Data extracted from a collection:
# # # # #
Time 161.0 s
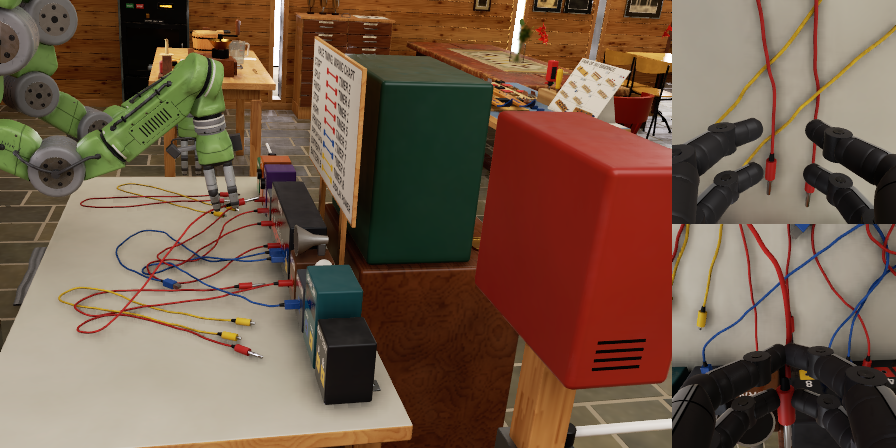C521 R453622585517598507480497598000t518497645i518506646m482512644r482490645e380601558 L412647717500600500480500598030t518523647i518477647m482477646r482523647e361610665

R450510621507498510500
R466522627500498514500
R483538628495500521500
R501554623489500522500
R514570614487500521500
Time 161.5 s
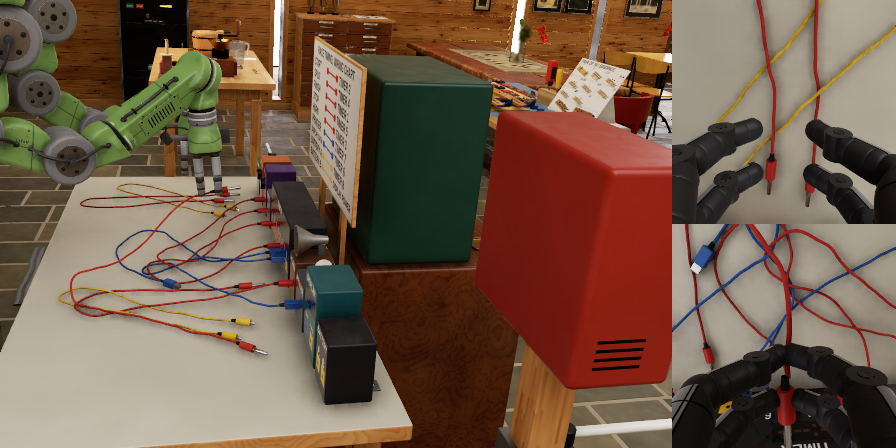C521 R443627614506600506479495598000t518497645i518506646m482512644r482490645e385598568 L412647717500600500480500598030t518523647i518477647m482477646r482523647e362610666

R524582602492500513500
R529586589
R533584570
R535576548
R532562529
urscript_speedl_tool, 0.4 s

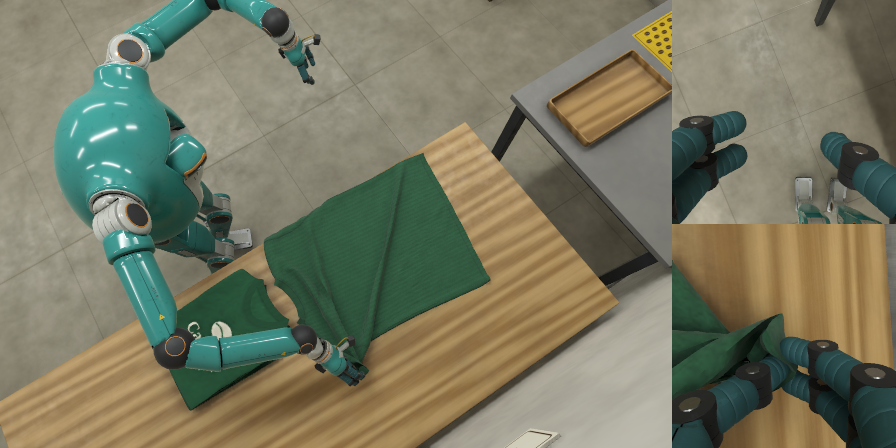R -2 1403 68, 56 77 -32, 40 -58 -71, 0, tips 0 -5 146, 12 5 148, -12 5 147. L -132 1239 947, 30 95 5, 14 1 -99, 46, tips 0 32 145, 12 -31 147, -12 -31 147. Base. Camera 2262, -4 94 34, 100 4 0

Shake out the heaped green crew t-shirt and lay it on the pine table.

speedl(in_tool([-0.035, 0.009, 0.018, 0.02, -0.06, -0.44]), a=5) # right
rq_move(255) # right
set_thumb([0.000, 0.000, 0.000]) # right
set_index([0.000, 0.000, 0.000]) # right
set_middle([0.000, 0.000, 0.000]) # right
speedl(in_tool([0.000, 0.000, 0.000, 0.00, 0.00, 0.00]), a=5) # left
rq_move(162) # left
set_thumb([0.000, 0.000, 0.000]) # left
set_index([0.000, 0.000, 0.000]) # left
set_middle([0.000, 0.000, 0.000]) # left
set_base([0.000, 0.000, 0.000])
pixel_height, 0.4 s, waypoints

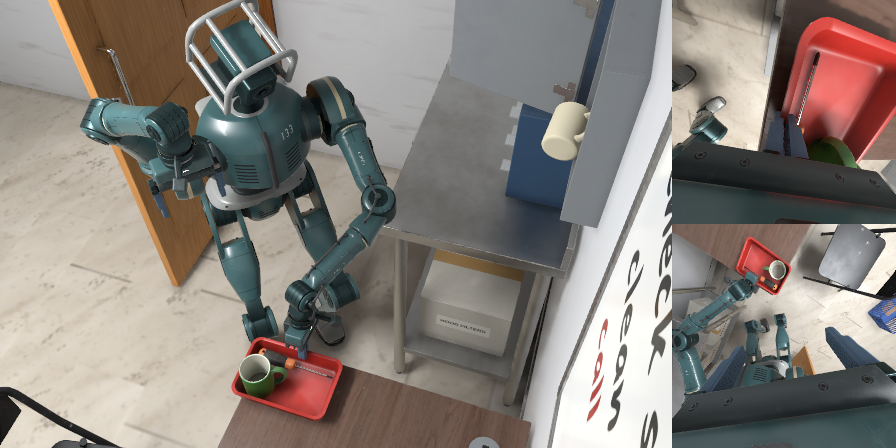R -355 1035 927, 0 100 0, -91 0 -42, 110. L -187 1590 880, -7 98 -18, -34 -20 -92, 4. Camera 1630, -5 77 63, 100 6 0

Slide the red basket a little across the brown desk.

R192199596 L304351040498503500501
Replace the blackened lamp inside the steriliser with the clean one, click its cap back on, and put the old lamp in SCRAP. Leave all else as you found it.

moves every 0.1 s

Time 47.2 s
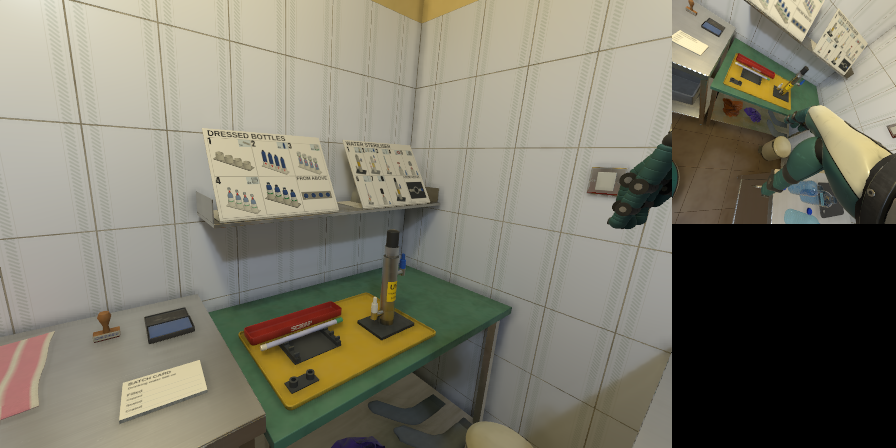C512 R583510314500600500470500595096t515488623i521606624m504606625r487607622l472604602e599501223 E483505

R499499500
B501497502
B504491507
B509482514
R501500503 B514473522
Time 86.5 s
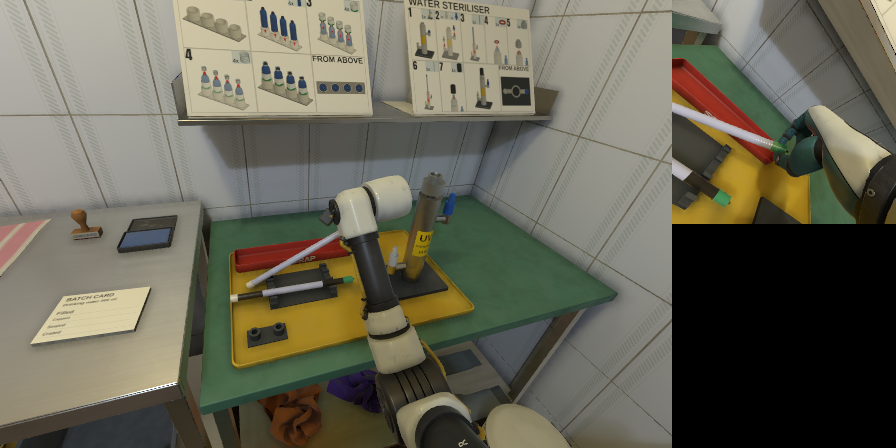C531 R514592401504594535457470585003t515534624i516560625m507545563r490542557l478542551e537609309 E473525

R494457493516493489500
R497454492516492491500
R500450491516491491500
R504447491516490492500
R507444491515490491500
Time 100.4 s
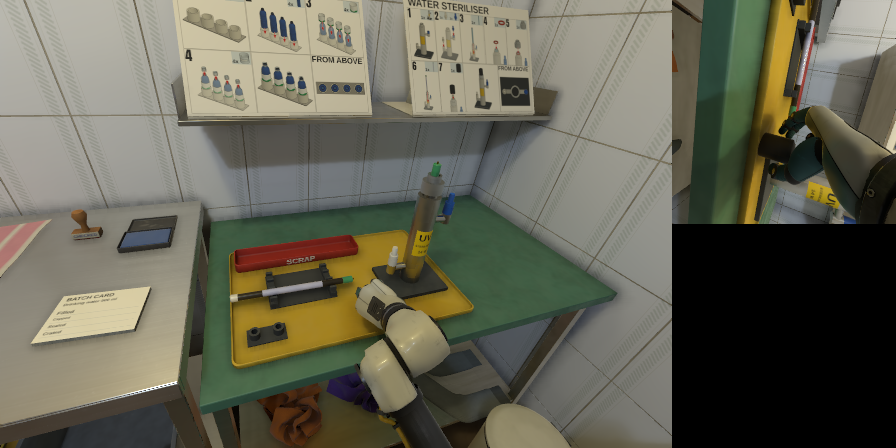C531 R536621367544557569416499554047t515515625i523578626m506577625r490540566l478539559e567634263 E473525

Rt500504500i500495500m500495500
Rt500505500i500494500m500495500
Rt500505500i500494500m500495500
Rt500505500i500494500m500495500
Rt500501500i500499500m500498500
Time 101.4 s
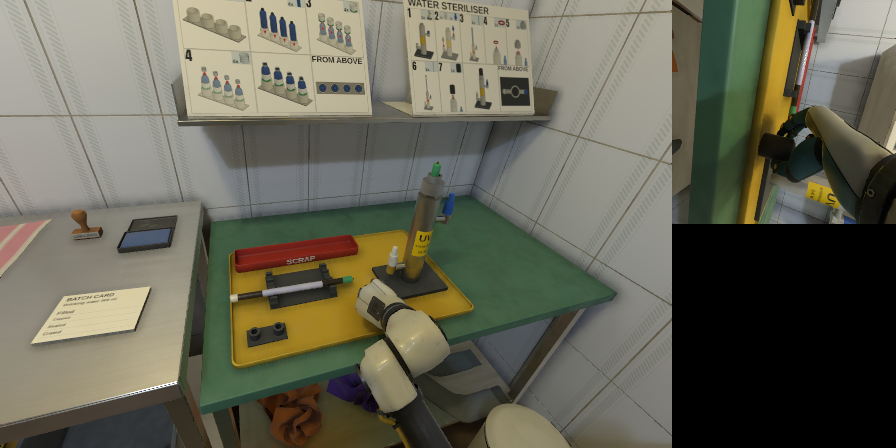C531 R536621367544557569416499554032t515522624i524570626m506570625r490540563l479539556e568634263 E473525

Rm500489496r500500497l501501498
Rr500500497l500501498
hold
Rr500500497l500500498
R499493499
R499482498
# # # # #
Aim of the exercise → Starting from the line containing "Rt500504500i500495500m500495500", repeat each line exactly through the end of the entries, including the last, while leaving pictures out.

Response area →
Rt500504500i500495500m500495500
Rt500505500i500494500m500495500
Rt500505500i500494500m500495500
Rt500505500i500494500m500495500
Rt500501500i500499500m500498500
Time 101.4 s
C531 R536621367544557569416499554032t515522624i524570626m506570625r490540563l479539556e568634263 E473525

Rm500489496r500500497l501501498
Rr500500497l500501498
hold
Rr500500497l500500498
R499493499
R499482498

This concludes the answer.